The three major pieces of legislation discussed included:
- R. 4495, the “Downpayment Toward Equity Act,” which would authorize $100 billion for a new U.S. Department of Housing & Urban Development (HUD) grant program to provide financial assistance to first-time, first-generation homebuyers to put towards a down payment and other upfront costs to purchase a home. This funding would help address multigenerational inequities in access to homeownership and help close the racial wealth and homeownership gaps in the United States.
- Title IV of H.R. 5376, the “Build Back Better Act,” which would, among other things, provide more than $150 billion in fair and affordable housing investments to build, rehabilitate, and retrofit over one million homes, reduce the cost of housing, address homelessness, and increase access to homeownership.
- The “Preventing Unfair Foreclosures Act of 2022,” which would provide additional protections for homeowners with the goal of ensuring they can remain in their homes whenever possible, including by codifying CFPB’s Regulation X rule requiring 120 days of delinquency before the start of a foreclosure, improving written notices during the mortgage servicing process, improving data collection and reporting, establishing the Office of the Homeowner Advocate at the CFPB, improving language access, and otherwise improving the mortgage servicing process for homeowners.
“Wealth disparities are reflected in homeownership rates, where large racial homeownership gaps persist, with Black households over 30 percentage points behind whites and Latino households 24 points behind,” said Calhoun testifying on behalf of the Center for Responsible Lending. “This means that fewer Black and Latino families enjoy any house price appreciation. Those Black and Latino families who are homeowners attain far less home equity growth on average than whites due to owning less valuable houses. Recent high house price appreciation has caused an overall greater concentration of wealth in America, and an increase in the racial wealth gap.”

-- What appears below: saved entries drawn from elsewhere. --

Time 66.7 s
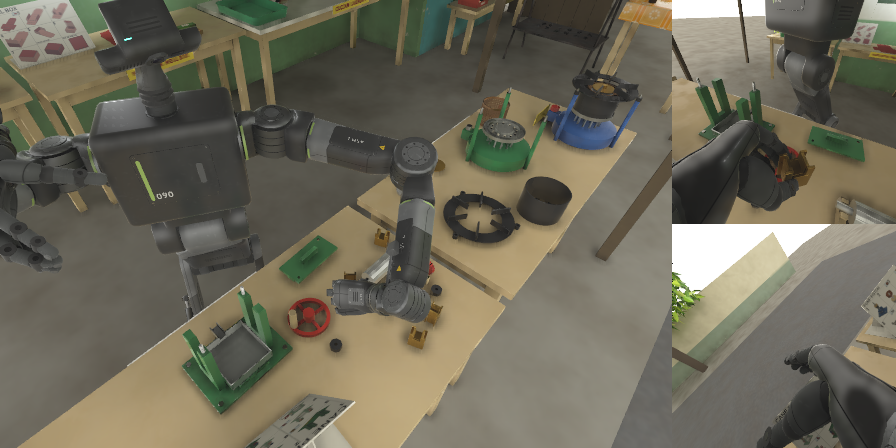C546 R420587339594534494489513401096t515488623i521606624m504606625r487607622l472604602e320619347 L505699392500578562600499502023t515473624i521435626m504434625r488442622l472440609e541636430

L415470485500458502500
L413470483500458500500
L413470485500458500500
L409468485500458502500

Equating homeownership to a savings account with compounded interest, Pope discussed the benefits of multigenerational homeownership.
Pope, testifying on behalf of NAREB, noted, “Today, there remains a need to redress racial economic harm caused by private and public sector practices. Homeownership and the denial of access to homeownership compounds access to family wealth situations. That is; like a savings account and compounded interest, multigenerational homeownership provides capital for families to for instance: send children/grandchildren to college without loans; help another generation with down payments on their homes and thus eliminate PMI or FHA insurance costs; or provide a source of credit that can be used as equity in a new business. Thus, the homeownership advantage white families received from the 1930s through the 1980s compounds the racial wealth gap today.”